The root cause was a race condition that only surfaces on deliberately throttled test hardware: async scripts don't block HTML parsing, but evaluating them does block the main thread, which paint also needs. On fast machines paint wins easily; on slow ones, a couple of extra JavaScript chunks were just enough to let script evaluation cut in front of paint. PSI's simulation model (Lantern) then treated this marginal timing loss as a structural dependency, inflating a sub-second delay into a dramatic 5.5-second LCP figure.

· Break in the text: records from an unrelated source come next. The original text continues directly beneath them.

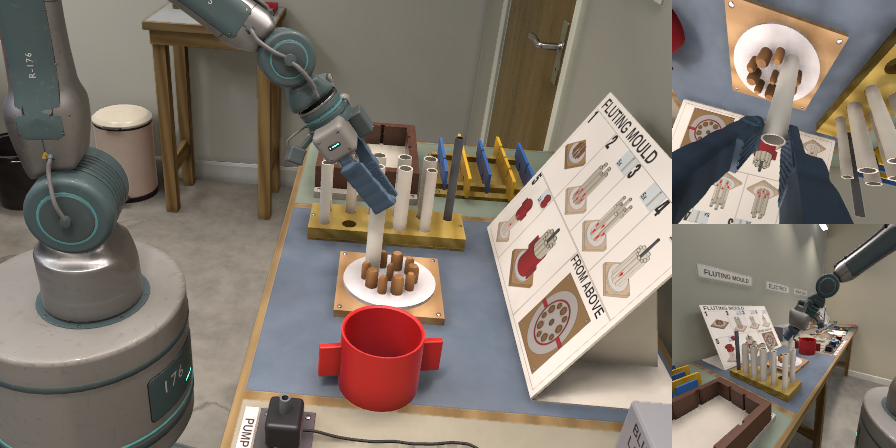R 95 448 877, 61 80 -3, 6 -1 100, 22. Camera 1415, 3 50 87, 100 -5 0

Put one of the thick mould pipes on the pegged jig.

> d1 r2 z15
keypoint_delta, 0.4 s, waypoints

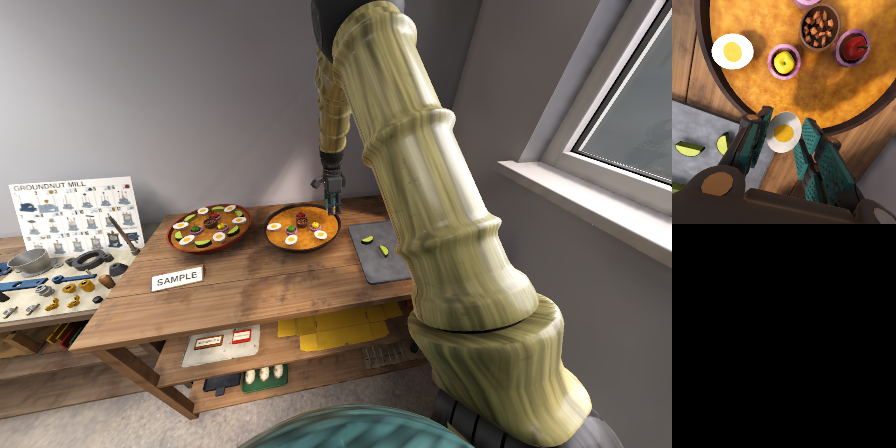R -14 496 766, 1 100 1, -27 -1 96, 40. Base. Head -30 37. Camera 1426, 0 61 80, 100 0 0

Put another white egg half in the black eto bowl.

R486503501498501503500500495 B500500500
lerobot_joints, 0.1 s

The fix was a one-line config change: inlining render-blocking CSS directly into the HTML via Next.js's experimental inlineCss flag, so paint no longer had to wait on stylesheet fetches or compete with script evaluation. Scores jumped from the 70s to the 90s the same day—until a week later the same symptom reappeared on an untouched control page, revealing that shared, load-variable test infrastructure, not the deploy, was the culprit this time.

The broader lesson for engineers: comparing observed versus simulated metrics in PageSpeed responses is the most reliable way to distinguish genuine performance regressions from noisy test infrastructure, and pairing every performance probe with a fixed schedule and an untouched control page prevents chasing ghosts.